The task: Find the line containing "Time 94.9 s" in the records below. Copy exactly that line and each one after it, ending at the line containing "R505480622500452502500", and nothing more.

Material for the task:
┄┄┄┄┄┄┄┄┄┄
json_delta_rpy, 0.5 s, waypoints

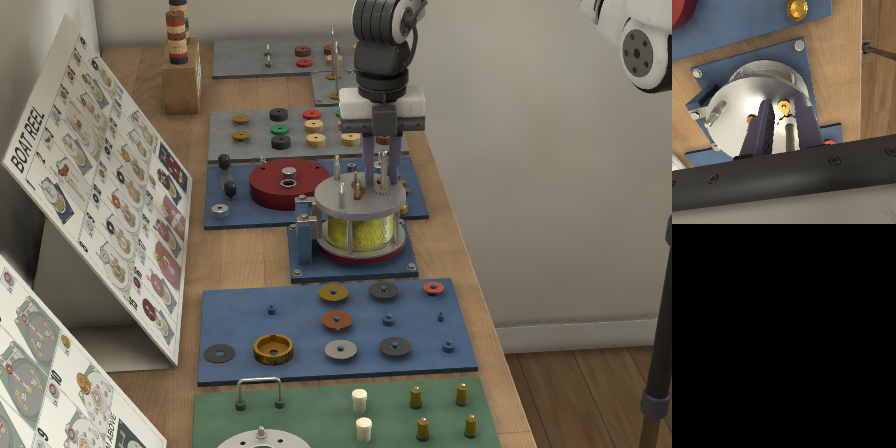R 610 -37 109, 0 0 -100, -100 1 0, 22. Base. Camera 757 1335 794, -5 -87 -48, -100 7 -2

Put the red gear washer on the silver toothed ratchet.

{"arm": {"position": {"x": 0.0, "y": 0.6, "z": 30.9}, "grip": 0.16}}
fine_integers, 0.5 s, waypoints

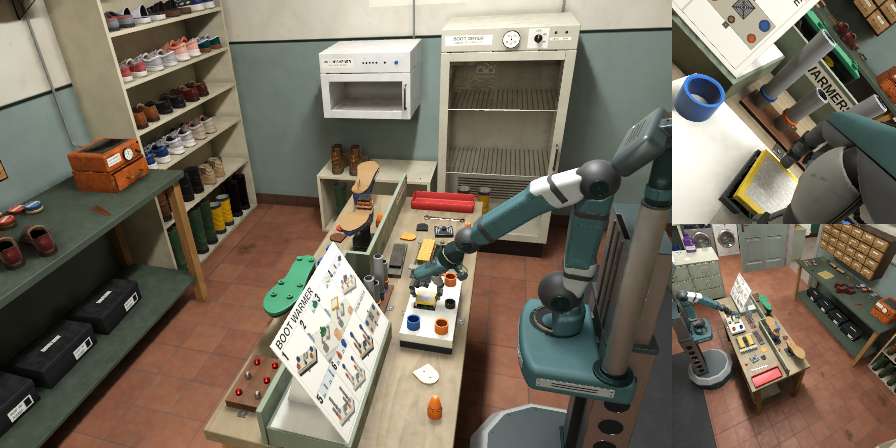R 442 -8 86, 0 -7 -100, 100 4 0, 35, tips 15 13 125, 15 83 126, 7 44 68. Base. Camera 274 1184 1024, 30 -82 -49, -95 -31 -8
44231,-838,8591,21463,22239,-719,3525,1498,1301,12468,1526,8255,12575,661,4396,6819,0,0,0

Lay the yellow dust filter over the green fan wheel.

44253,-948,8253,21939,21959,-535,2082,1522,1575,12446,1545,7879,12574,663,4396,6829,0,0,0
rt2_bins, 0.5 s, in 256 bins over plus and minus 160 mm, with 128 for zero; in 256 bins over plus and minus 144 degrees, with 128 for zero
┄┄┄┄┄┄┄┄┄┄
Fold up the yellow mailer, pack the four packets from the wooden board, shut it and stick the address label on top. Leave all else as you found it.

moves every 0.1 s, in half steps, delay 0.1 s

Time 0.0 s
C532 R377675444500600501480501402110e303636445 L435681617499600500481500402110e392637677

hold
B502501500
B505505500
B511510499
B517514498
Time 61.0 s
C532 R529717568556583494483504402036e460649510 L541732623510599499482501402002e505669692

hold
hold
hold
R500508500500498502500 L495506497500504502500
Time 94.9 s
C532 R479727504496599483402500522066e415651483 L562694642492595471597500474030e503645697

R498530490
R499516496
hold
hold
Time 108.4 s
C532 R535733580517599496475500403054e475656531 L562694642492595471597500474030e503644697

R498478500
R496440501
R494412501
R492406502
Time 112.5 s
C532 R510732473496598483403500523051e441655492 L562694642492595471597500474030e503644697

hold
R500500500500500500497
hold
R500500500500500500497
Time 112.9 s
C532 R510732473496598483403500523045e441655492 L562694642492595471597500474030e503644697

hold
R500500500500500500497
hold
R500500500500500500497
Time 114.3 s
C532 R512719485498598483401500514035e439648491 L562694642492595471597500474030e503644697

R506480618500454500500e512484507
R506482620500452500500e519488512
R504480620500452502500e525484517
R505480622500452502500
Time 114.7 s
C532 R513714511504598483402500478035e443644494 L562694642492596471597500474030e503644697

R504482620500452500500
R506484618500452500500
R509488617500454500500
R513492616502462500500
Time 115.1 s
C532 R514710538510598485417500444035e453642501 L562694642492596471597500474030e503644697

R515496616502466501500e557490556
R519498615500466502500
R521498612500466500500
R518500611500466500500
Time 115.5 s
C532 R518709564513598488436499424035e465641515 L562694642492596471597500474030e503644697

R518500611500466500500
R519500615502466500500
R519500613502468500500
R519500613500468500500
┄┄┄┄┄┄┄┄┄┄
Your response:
Time 94.9 s
C532 R479727504496599483402500522066e415651483 L562694642492595471597500474030e503645697

R498530490
R499516496
hold
hold
Time 108.4 s
C532 R535733580517599496475500403054e475656531 L562694642492595471597500474030e503644697

R498478500
R496440501
R494412501
R492406502
Time 112.5 s
C532 R510732473496598483403500523051e441655492 L562694642492595471597500474030e503644697

hold
R500500500500500500497
hold
R500500500500500500497
Time 112.9 s
C532 R510732473496598483403500523045e441655492 L562694642492595471597500474030e503644697

hold
R500500500500500500497
hold
R500500500500500500497
Time 114.3 s
C532 R512719485498598483401500514035e439648491 L562694642492595471597500474030e503644697

R506480618500454500500e512484507
R506482620500452500500e519488512
R504480620500452502500e525484517
R505480622500452502500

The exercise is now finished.